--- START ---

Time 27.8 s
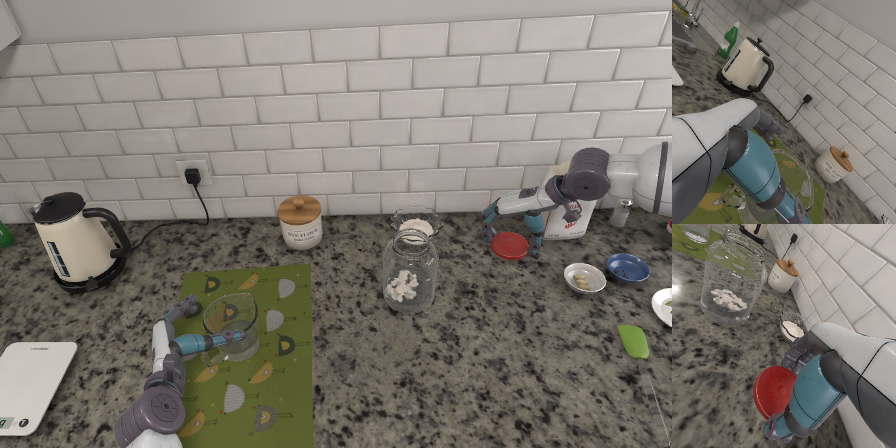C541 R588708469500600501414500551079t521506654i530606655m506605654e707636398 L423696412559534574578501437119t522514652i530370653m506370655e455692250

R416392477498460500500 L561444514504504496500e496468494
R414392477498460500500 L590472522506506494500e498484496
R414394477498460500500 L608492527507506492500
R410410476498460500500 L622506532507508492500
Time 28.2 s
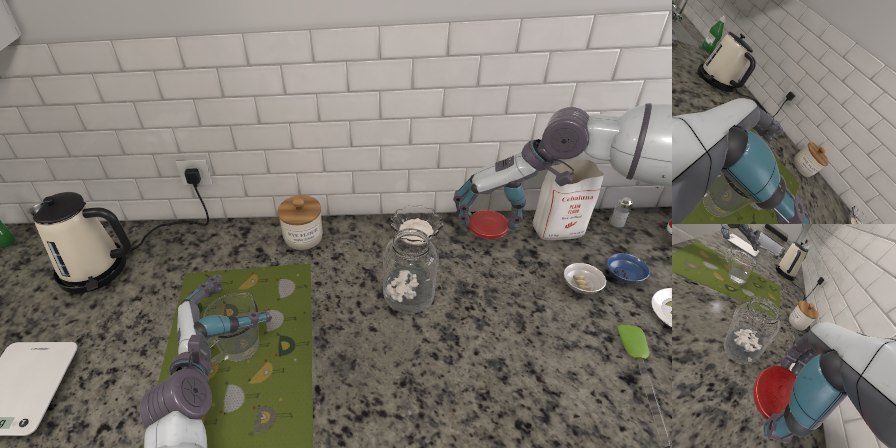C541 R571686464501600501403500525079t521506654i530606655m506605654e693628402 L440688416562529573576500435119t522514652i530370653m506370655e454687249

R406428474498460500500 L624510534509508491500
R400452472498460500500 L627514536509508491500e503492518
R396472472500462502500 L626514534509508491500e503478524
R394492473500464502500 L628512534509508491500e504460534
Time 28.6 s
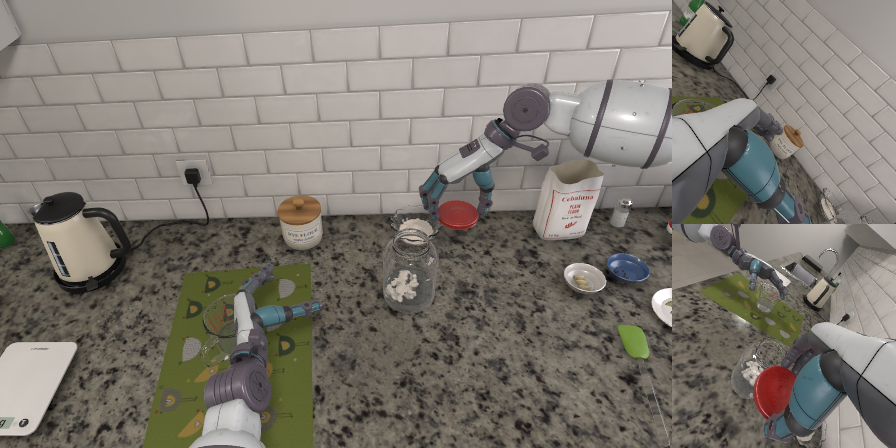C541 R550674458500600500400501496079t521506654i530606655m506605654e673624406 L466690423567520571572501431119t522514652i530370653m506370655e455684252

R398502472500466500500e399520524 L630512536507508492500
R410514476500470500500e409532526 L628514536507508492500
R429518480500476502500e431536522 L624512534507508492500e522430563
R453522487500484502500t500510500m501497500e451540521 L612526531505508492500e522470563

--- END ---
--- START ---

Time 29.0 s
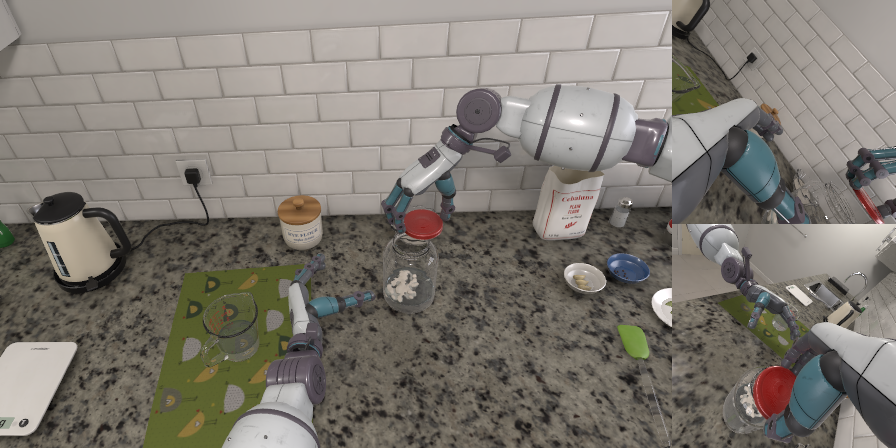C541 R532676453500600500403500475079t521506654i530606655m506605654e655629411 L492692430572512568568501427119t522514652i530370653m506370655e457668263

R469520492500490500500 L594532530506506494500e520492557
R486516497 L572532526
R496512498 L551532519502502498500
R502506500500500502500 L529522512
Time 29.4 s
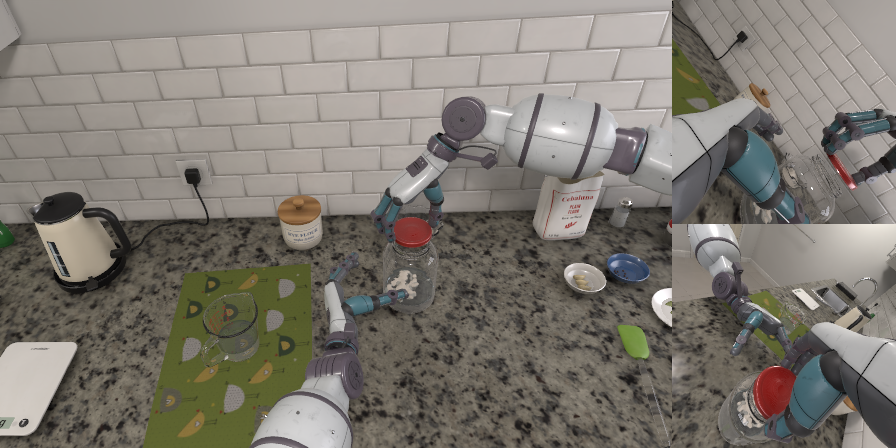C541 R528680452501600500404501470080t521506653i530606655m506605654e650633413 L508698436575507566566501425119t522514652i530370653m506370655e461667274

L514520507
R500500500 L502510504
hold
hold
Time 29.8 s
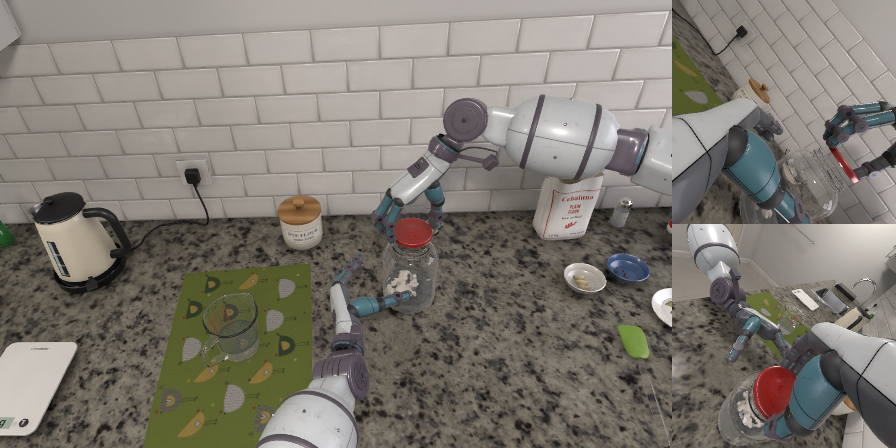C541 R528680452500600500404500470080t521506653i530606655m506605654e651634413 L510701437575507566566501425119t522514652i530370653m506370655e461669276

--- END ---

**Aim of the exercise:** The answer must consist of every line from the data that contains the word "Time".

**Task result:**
Time 27.8 s
Time 28.2 s
Time 28.6 s
Time 29.0 s
Time 29.4 s
Time 29.8 s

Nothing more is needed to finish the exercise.